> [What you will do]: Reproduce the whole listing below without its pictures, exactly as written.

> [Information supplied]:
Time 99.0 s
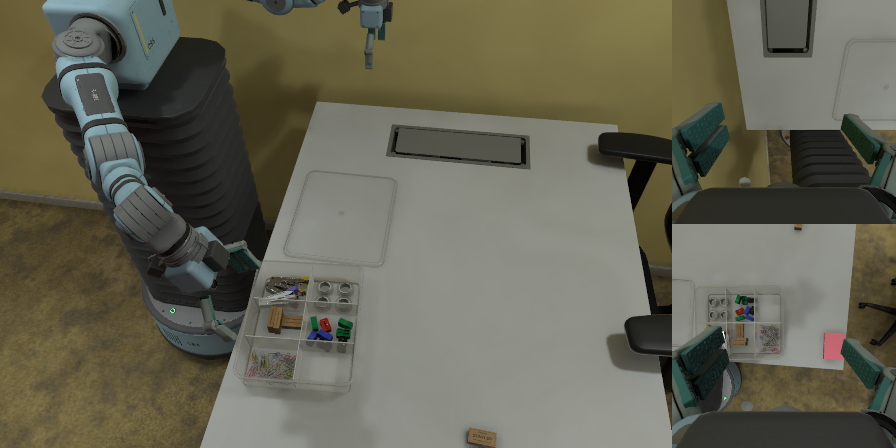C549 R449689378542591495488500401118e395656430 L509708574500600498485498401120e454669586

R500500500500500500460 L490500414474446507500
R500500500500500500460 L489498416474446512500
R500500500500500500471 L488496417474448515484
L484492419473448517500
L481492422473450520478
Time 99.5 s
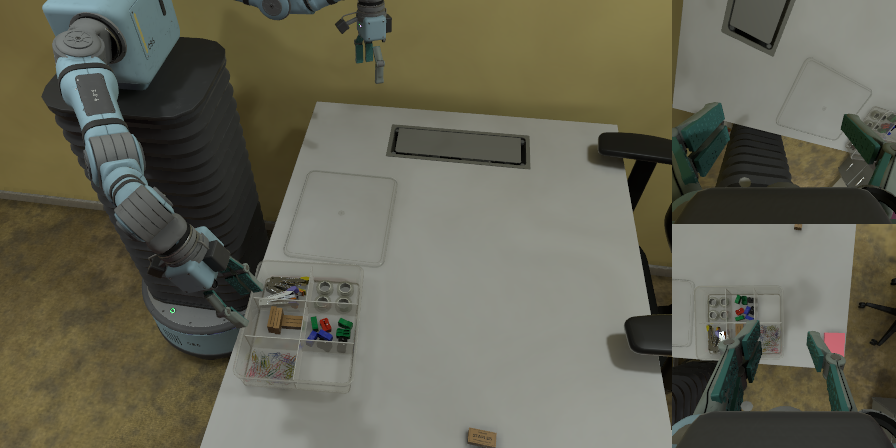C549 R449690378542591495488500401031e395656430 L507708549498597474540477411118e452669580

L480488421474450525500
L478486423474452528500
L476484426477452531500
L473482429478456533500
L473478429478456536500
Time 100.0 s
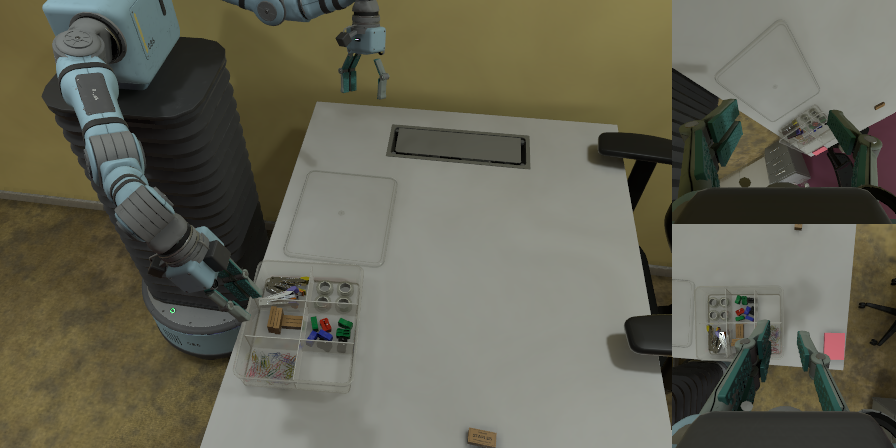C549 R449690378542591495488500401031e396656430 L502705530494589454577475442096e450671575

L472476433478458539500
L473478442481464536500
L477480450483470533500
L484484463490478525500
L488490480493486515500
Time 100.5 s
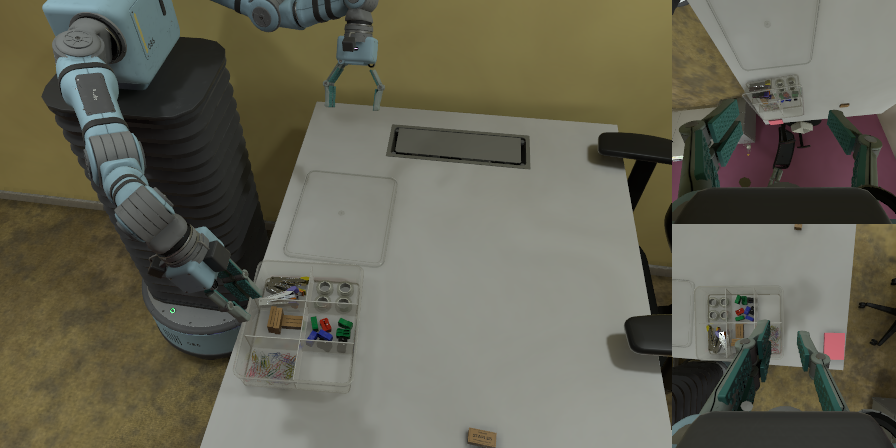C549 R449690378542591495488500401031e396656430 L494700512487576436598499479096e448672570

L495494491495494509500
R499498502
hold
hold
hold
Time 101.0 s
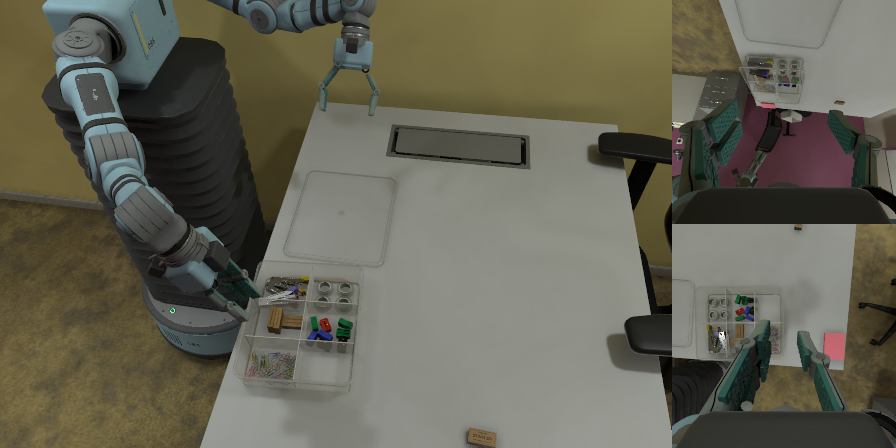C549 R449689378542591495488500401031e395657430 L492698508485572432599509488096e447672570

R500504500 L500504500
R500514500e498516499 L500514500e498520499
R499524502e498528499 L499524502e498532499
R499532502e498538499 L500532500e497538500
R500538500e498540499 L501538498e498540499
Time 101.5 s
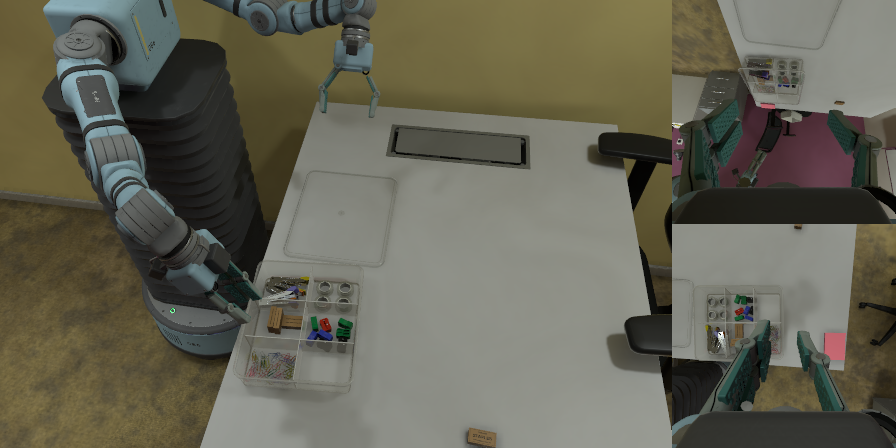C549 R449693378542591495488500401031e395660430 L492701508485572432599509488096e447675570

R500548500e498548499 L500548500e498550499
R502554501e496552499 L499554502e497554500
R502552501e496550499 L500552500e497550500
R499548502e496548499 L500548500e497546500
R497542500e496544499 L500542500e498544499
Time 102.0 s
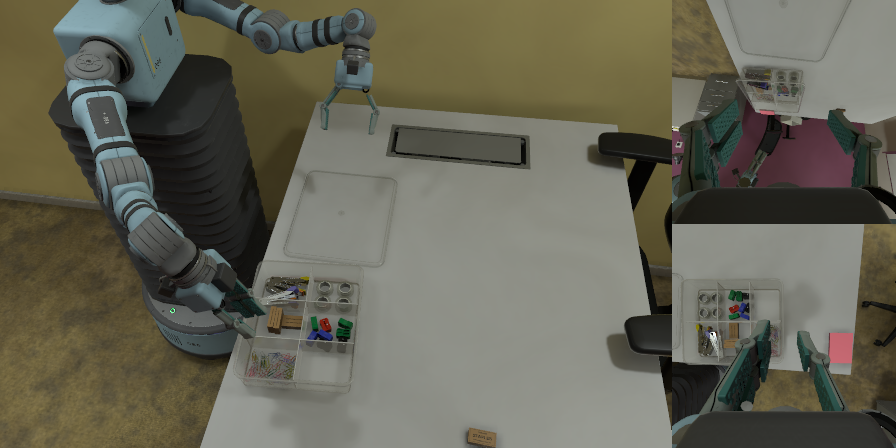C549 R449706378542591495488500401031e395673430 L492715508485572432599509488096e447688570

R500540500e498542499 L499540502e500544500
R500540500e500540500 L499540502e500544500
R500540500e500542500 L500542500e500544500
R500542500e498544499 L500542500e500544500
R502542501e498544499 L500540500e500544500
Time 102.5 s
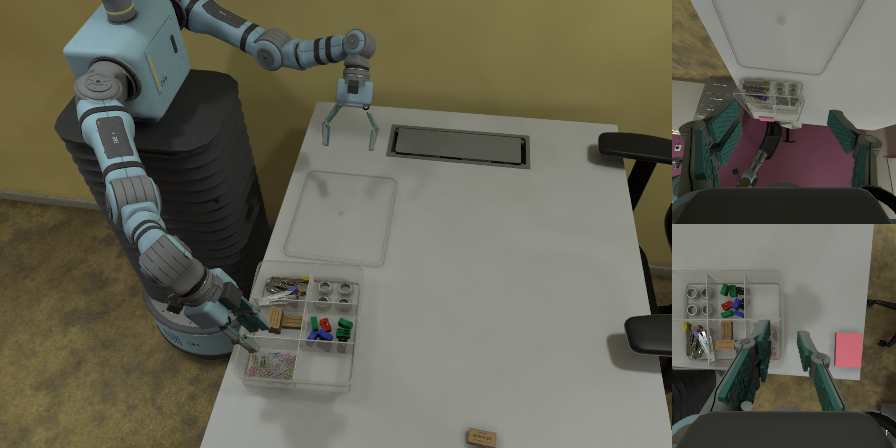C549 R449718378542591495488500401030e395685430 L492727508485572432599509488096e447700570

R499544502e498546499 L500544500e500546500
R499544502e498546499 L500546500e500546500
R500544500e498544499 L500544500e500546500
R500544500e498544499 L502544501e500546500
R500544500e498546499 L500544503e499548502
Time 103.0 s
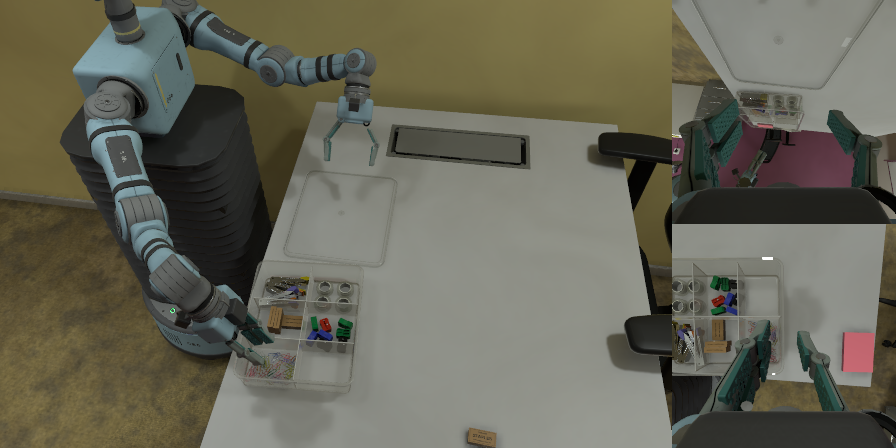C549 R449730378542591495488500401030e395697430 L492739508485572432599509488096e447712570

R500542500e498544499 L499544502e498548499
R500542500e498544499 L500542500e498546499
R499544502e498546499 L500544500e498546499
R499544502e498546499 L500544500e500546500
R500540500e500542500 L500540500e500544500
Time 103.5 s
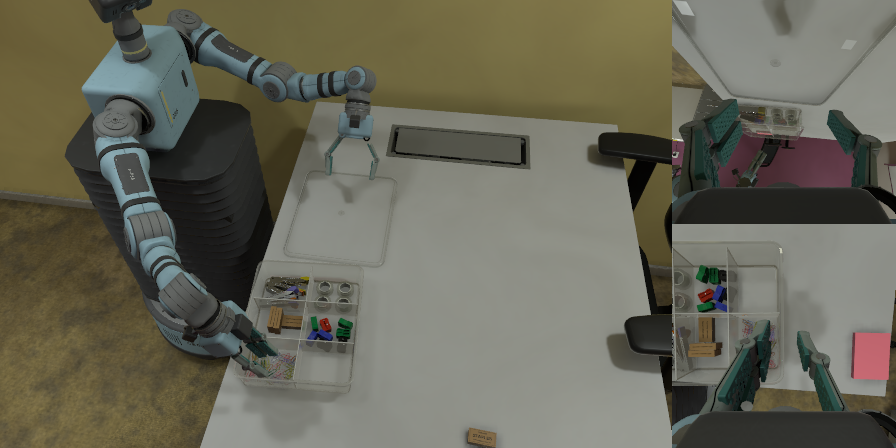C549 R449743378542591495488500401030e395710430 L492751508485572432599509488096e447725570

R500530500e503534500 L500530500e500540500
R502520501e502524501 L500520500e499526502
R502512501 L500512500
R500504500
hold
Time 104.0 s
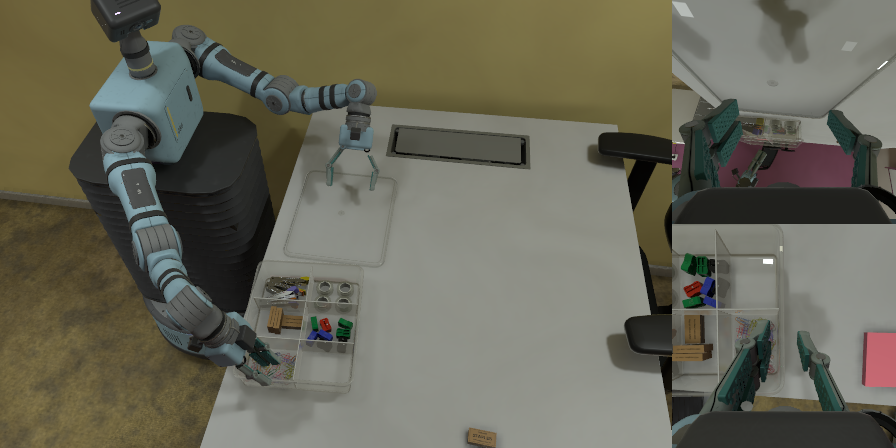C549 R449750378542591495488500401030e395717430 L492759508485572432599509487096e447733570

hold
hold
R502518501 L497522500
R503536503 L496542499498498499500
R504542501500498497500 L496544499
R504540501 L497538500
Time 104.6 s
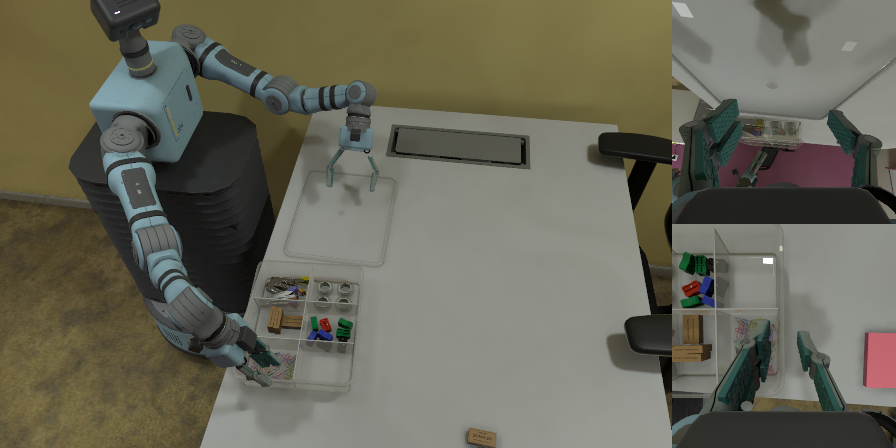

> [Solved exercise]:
Time 99.0 s
C549 R449689378542591495488500401118e395656430 L509708574500600498485498401120e454669586

R500500500500500500460 L490500414474446507500
R500500500500500500460 L489498416474446512500
R500500500500500500471 L488496417474448515484
L484492419473448517500
L481492422473450520478
Time 99.5 s
C549 R449690378542591495488500401031e395656430 L507708549498597474540477411118e452669580

L480488421474450525500
L478486423474452528500
L476484426477452531500
L473482429478456533500
L473478429478456536500
Time 100.0 s
C549 R449690378542591495488500401031e396656430 L502705530494589454577475442096e450671575

L472476433478458539500
L473478442481464536500
L477480450483470533500
L484484463490478525500
L488490480493486515500
Time 100.5 s
C549 R449690378542591495488500401031e396656430 L494700512487576436598499479096e448672570

L495494491495494509500
R499498502
hold
hold
hold
Time 101.0 s
C549 R449689378542591495488500401031e395657430 L492698508485572432599509488096e447672570

R500504500 L500504500
R500514500e498516499 L500514500e498520499
R499524502e498528499 L499524502e498532499
R499532502e498538499 L500532500e497538500
R500538500e498540499 L501538498e498540499
Time 101.5 s
C549 R449693378542591495488500401031e395660430 L492701508485572432599509488096e447675570

R500548500e498548499 L500548500e498550499
R502554501e496552499 L499554502e497554500
R502552501e496550499 L500552500e497550500
R499548502e496548499 L500548500e497546500
R497542500e496544499 L500542500e498544499
Time 102.0 s
C549 R449706378542591495488500401031e395673430 L492715508485572432599509488096e447688570

R500540500e498542499 L499540502e500544500
R500540500e500540500 L499540502e500544500
R500540500e500542500 L500542500e500544500
R500542500e498544499 L500542500e500544500
R502542501e498544499 L500540500e500544500
Time 102.5 s
C549 R449718378542591495488500401030e395685430 L492727508485572432599509488096e447700570

R499544502e498546499 L500544500e500546500
R499544502e498546499 L500546500e500546500
R500544500e498544499 L500544500e500546500
R500544500e498544499 L502544501e500546500
R500544500e498546499 L500544503e499548502
Time 103.0 s
C549 R449730378542591495488500401030e395697430 L492739508485572432599509488096e447712570

R500542500e498544499 L499544502e498548499
R500542500e498544499 L500542500e498546499
R499544502e498546499 L500544500e498546499
R499544502e498546499 L500544500e500546500
R500540500e500542500 L500540500e500544500
Time 103.5 s
C549 R449743378542591495488500401030e395710430 L492751508485572432599509488096e447725570

R500530500e503534500 L500530500e500540500
R502520501e502524501 L500520500e499526502
R502512501 L500512500
R500504500
hold
Time 104.0 s
C549 R449750378542591495488500401030e395717430 L492759508485572432599509487096e447733570

hold
hold
R502518501 L497522500
R503536503 L496542499498498499500
R504542501500498497500 L496544499
R504540501 L497538500
Time 104.6 s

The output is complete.